Еще одним важным результатом исследования стало эмпирическое подтверждение гипотезы о том, что роль социального капитала выше, а положительный эффект — значительнее в странах с низким качеством формальных институтов.

Как показывают исследования, сообщества с низким уровнем доверия, испытывая трудности с решением проблемы коллективных действий, сталкиваются с осязаемыми проблемами недопроизводства общественных благ. Так, например, в обществах с низким уровнем социального капитала остаются неразвитыми институты корпоративной социальной ответственности. В отсутствие распро­страненных норм взаимной честности социальное предпринимательство подрывается недоверием клиентов, не допускающих мысли об искренних намерениях частных лиц решать общественные проблемы. В странах и регионах с низким уровнем социального капитала общество оказывается не способно противостоять избыточному государственному вмешательству в экономику, более того, склонны приветствовать его, даже в случае общеизвестной коррум­пированности органов власти.

Наиболее важным и интересным вопросом остается поиск факторов динамики социального капитала. Почему в одних обществах он выше, чем в других? Какие механизмы обусловливают устойчивость или, наоборот, уязвимость норм честности и доверия? При ответе на этот вопрос исследователи сталкиваются с проблемой взаимовлияния большого количества факторов во времени.

Уже упоминавшиеся Л. Гуизо, П. Сапиенца и Л. Зингалес, используя большой массив экономических, исторических и географических данных о районах Италии, с помощью эконометрического анализа, в целом, подтвердили гипотезу Патнэма — исторический опыт независимости почти на 50% объясняет современные различия в уровне социального капитала между Севером и Югом страны. Основным механизмом устойчивости норм кооперации во времени исследователи считают культурную инерцию, которая позволяет передавать нормы, вызванные положительным или отрицательным опытом из поколения в поколение на протяжении многих лет.

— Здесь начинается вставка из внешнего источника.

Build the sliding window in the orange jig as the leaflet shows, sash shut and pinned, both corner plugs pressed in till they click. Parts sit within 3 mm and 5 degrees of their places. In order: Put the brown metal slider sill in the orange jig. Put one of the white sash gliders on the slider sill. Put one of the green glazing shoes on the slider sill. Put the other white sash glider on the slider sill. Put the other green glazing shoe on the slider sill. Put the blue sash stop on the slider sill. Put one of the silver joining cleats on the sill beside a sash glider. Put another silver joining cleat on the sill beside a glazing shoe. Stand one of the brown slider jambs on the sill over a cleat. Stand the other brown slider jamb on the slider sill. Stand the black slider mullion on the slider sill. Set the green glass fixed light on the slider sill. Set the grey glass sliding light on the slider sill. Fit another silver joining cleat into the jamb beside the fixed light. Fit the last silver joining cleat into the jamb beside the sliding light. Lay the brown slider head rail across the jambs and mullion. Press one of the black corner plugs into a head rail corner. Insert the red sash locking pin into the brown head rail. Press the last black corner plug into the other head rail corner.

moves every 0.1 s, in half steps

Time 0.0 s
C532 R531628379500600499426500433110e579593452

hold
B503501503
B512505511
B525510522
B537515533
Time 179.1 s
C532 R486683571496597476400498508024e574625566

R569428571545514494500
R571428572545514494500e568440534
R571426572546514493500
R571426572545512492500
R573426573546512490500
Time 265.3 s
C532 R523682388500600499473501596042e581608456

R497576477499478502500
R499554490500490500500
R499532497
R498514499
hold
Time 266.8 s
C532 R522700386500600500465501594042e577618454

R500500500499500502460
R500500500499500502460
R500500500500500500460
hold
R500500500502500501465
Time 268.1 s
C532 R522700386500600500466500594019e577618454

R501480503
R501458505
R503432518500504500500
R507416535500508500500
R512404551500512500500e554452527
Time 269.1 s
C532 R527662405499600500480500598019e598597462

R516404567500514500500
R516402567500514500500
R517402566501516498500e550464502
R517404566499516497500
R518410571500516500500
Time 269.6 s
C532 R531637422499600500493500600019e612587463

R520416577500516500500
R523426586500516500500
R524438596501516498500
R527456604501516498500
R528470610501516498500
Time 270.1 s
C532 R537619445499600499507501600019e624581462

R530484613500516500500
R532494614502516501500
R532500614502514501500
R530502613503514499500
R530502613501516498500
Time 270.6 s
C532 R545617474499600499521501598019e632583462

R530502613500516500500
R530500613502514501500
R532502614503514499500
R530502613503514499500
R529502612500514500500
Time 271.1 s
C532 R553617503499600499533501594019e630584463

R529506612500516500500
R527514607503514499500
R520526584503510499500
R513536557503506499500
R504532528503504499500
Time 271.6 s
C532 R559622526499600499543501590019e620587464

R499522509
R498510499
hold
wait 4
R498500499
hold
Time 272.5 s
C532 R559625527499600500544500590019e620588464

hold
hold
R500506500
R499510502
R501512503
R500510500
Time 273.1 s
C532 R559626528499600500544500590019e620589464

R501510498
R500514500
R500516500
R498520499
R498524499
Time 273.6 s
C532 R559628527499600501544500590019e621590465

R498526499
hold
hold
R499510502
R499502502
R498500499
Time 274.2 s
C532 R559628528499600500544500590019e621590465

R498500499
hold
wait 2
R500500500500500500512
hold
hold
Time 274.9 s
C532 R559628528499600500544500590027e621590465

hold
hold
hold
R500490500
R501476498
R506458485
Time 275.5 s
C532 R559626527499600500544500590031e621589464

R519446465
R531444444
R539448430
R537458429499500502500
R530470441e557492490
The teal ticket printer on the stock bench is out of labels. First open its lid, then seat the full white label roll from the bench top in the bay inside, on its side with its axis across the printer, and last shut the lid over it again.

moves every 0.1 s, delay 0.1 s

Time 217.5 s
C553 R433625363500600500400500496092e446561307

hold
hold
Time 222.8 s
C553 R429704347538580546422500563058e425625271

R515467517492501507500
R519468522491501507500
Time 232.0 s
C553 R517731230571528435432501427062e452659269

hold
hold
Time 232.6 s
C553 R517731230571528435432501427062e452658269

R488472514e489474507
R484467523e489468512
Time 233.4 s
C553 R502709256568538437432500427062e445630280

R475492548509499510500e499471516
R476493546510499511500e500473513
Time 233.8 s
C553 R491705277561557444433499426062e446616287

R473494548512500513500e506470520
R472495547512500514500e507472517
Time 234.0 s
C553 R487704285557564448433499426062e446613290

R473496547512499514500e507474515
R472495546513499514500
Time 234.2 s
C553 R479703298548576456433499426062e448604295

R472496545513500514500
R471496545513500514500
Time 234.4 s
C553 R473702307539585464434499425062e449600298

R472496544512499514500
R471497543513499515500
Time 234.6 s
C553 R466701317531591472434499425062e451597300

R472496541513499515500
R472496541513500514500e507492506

Другими словами, положительный опыт взаимной кооперации может быть обеспечен, как действием внешнего механизма принуждения, так и регулярными взаимодействиями, в которых формируется специфический актив репутации, может быть достигнут случайным образом. В любом случае появляется вероятность закрепления кооперации как нормы, существенно влияющей на выбор стратегии в будущем. Точно также негативный опыт некооперативного поведения контрагента способен «обучить» индивида не доверять людям и, соответственно, не участвовать в кооперации. Соответственно, динамика социального капитала взаимосвязана с качеством формальных правил, степенью гетерогенности сообщества—дифференциации по доходам, уровню образования, этнической и религиозной принадлежностью. Закреплению норм честности и доверия служит участие в различного рода группах и ассоциациях. Фактически, можно сказать, что социальный капитал производится организациями гражданского общества. В 90-х гг. XX в. социальный капитал в России существенно уменьшился — за счет резкого роста социального неравенства, слабости формальных правил и т.д. Теперь уже низкий уровень социального капитала препятствует решению данных проблем. Однако формирование правил и механизмов, принуждающих к кооперации на локальном и национальном уровнях, может привести к восстановлению социального капитала.

Можно заключить, что социальный капитал является фактором эффективности неформальных правил сообщества, которые производятся как общественное благо. Если эти неформальные правила содержательно соответствуют формальным правилам, их действенность будет взаимно укрепляться за счет большей эффективности механизма принуждения. В противном случае формальные и нефор­мальные правила будут видоизменять друг друга.